I have a DataFrame with multiple columns, e.g.
root
|-- playerName
|-- country
|-- bowlingAvg
|-- bowlingSR
|-- wickets
|-- battingAvg
|-- battingSR
|-- runs
I also have a list of the column names which corresponds to bowling stats:
List bowlingParams = new ArrayList(Arrays.asList("bowlingAvg", "bowlingSR", "wickets"));
Expected Schema:
root
|-- playerName
|-- country
|-- bowlingAvg
|-- bowlingSR
|-- wickets
|-- battingAvg
|-- battingSR
|-- runs
|-- bowlingStats
|-- bowlingAvg
|-- bowlingSR
|-- wickets
I can do it like this
playerDF = playerDF.withColumn("bowlingStats", functions.struct("bowlingAvg", "bowlingSR", "wickets"))

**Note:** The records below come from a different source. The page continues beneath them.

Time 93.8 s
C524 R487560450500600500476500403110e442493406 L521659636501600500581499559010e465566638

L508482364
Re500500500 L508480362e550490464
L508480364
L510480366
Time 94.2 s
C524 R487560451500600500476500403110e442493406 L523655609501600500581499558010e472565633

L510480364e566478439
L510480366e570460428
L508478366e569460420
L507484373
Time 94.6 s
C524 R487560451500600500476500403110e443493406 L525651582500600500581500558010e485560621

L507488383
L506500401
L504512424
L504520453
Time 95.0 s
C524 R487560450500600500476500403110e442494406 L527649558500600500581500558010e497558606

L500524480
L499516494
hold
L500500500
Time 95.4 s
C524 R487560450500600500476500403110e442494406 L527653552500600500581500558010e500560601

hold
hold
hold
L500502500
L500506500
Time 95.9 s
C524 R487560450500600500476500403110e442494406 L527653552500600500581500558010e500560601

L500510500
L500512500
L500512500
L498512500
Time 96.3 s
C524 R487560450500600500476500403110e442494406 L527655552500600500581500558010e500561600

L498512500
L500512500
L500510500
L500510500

However, I want to use the list to dynamically select the column for struct.
I know we can do it like this in Scala
playerDF = playerDF.select(struct(bowlingParams.map(col): _*))

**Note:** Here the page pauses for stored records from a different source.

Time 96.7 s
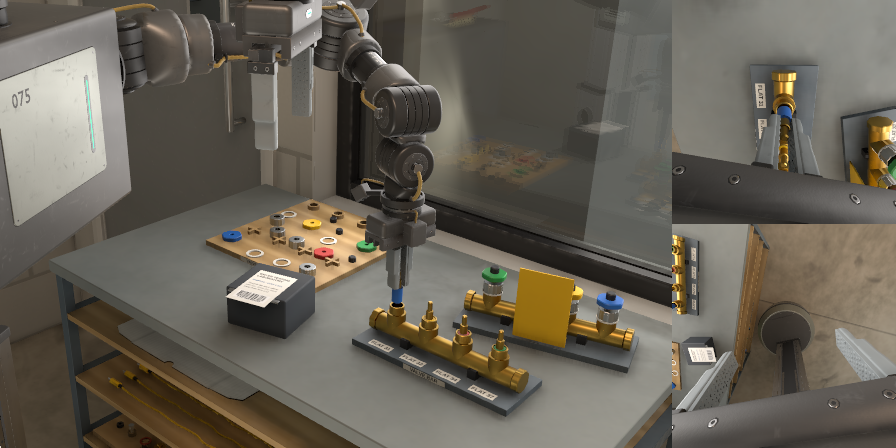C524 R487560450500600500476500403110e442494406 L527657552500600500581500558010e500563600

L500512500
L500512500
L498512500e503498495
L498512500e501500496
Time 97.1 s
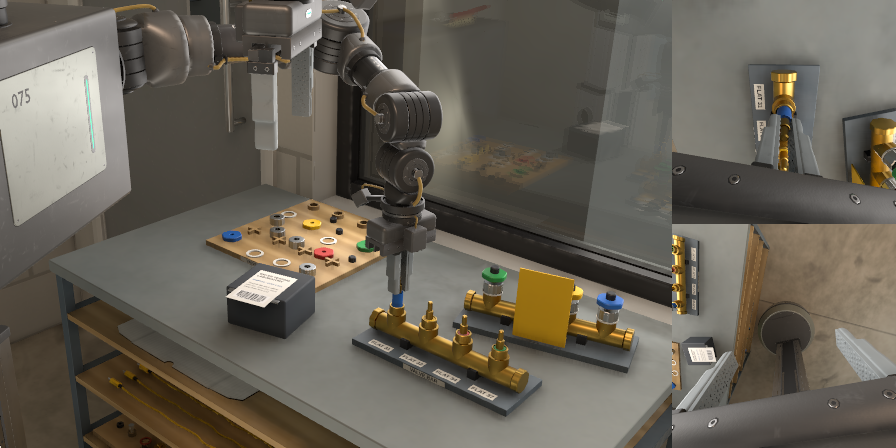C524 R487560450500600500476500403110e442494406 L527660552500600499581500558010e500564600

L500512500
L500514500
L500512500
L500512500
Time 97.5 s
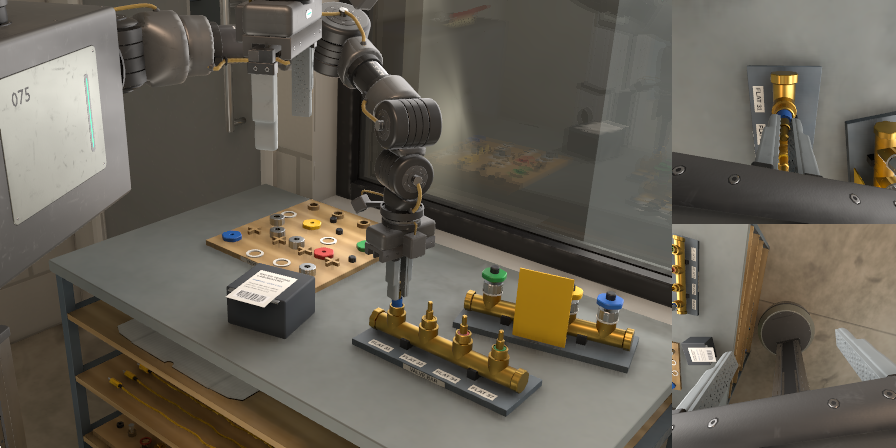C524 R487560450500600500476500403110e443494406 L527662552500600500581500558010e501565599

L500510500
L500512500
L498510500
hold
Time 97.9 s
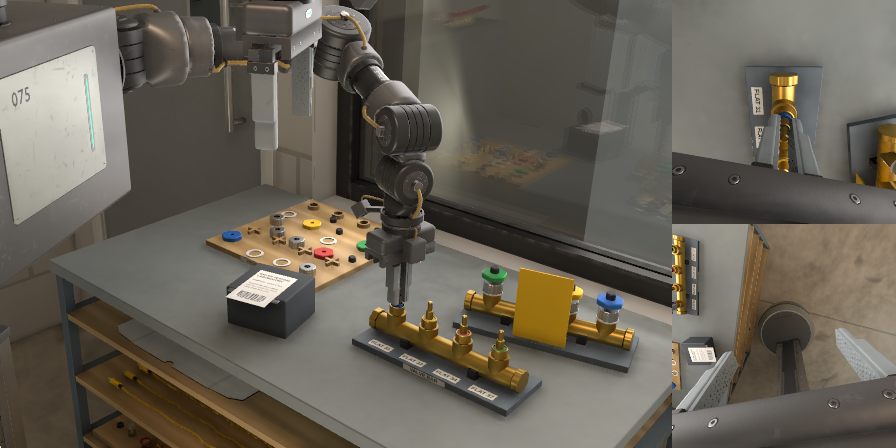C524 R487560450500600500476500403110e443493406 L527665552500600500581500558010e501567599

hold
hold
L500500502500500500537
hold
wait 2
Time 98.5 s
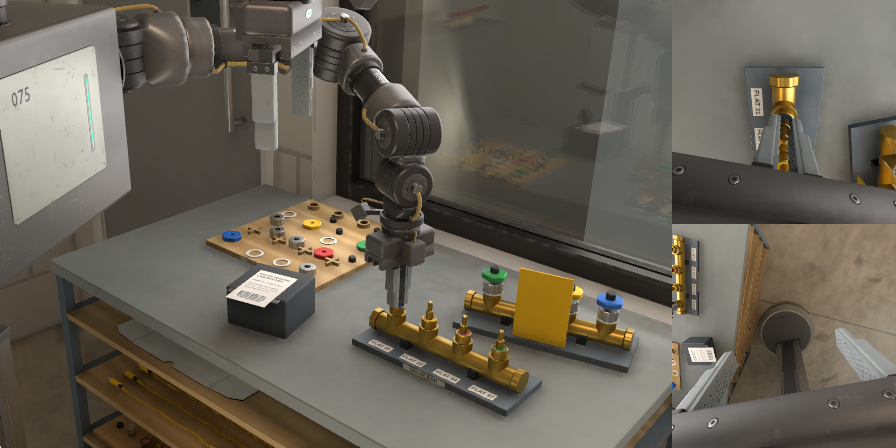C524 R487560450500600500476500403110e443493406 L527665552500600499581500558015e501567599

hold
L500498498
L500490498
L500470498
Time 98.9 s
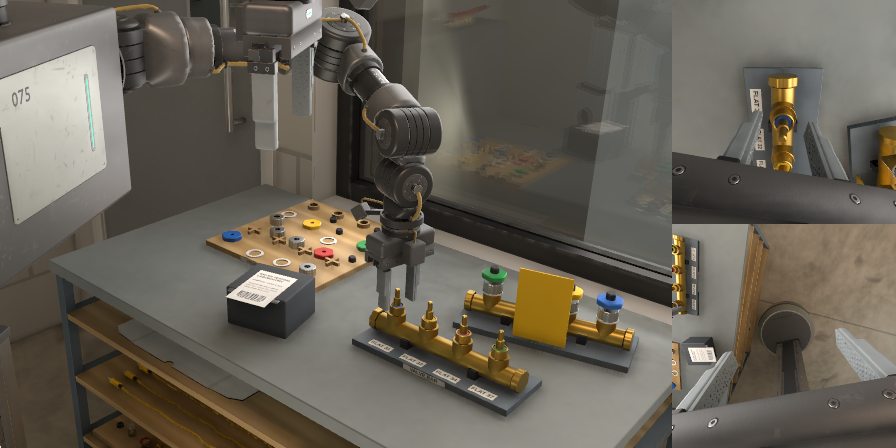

and, I have also found a reference on how to do this in Python
Is there a way we can do this in Java with Spark?
CodePudding user response:
For java this solution worked for me,
remove the one attribute from list(non dynamic one)
convert the remaining list to Scala Sequence using JavaConverters.
when creating nested column , in struct use one attribute(as string) and your converted Scala Seq.
import scala.collection.JavaConverters; List bowlingParams = new ArrayList(Arrays.asList("bowlingSR", "wickets")); playerDF = playerDF.withColumn("bowlingStats", functions.struct("bowlingAvg",JavaConverters.asScalaIteratorConverter(bowlingParams.iterator()).asScala().toSeq()));